JPS61201580A - Interpolation device between fields - Google Patents

Abstract

PURPOSE:To reproduce a picture subjected to sub-Nyquist sampling with high quality by converting an inter-frame dynamic vector into an inter-field dynamic vector and overlapping the picture information of the existing field and the picture information before one field while matching the relative position. CONSTITUTION:The picture information subjected to sub-Nyquist sapling, for example, quantized and constituting one frame of n fields is inputted to an input terminal 1 and the inputted picture information is fed to a field memory 2 and an interpolation filter 3. The picture information subjected to inter-field interpolation is sent from an output terminal 4 of the interpolation filter 3 by superimposing the picture information before one field fed from the field memory 2 onto the picture information of the existing field fed directly from the input terminal 1. In case of animation picture information, its read address is shifted or a delay time is controlled according to the inter-field dynamic vector so that the picture information of the existing field and the picture information before one field are superimposed correctly while the relative positions are coincident.

Description

DETAILED DESCRIPTION OF THE INVENTION [Technical Field of the Invention] The present invention relates to an apparatus for performing interframe interpolation on line-interlaced image information, and more particularly to an interfield interpolation apparatus using motion vectors.
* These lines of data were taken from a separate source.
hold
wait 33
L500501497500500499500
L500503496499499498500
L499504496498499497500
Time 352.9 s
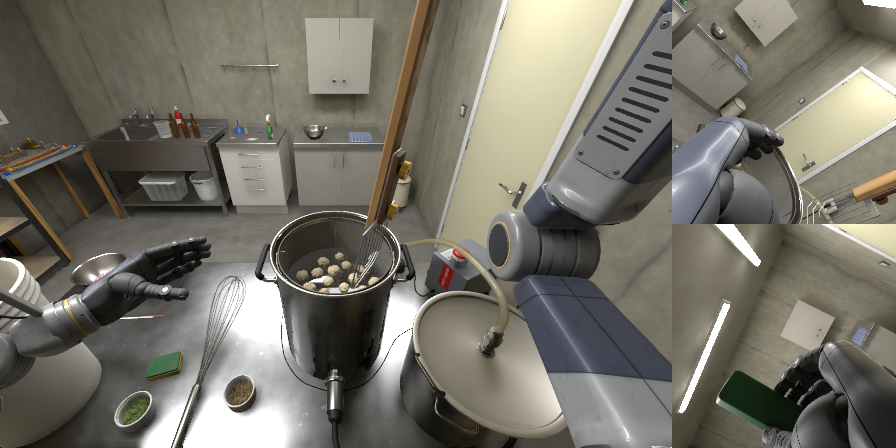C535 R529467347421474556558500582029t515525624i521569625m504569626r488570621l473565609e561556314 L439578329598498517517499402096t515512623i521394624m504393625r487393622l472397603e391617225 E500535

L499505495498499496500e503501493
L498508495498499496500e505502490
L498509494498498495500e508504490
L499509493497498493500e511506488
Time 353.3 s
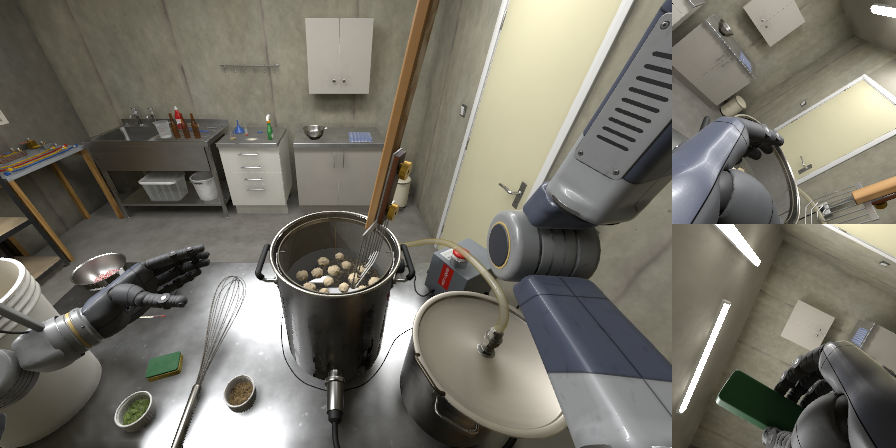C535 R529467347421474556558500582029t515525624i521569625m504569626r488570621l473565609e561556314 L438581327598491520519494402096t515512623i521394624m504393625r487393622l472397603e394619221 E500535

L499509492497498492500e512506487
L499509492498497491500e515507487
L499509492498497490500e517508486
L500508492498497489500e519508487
[Technical background of the invention and its problems]

As a method of band compression of image information, image information is sampled at a frequency equal to or lower than the Nyquist frequency.

Subnyquist sampling is known.

In sub-Nyquist sampling, the uniform information of the points that should originally be transmitted is thinned out and transmitted. It is necessary to interpolate the information of the thinned out points on the receiving side.

Interpolation includes intra-field interpolation, which uses only image information within the same field, inter-field interpolation, which also uses image information from one field before, and inter-frame interpolation.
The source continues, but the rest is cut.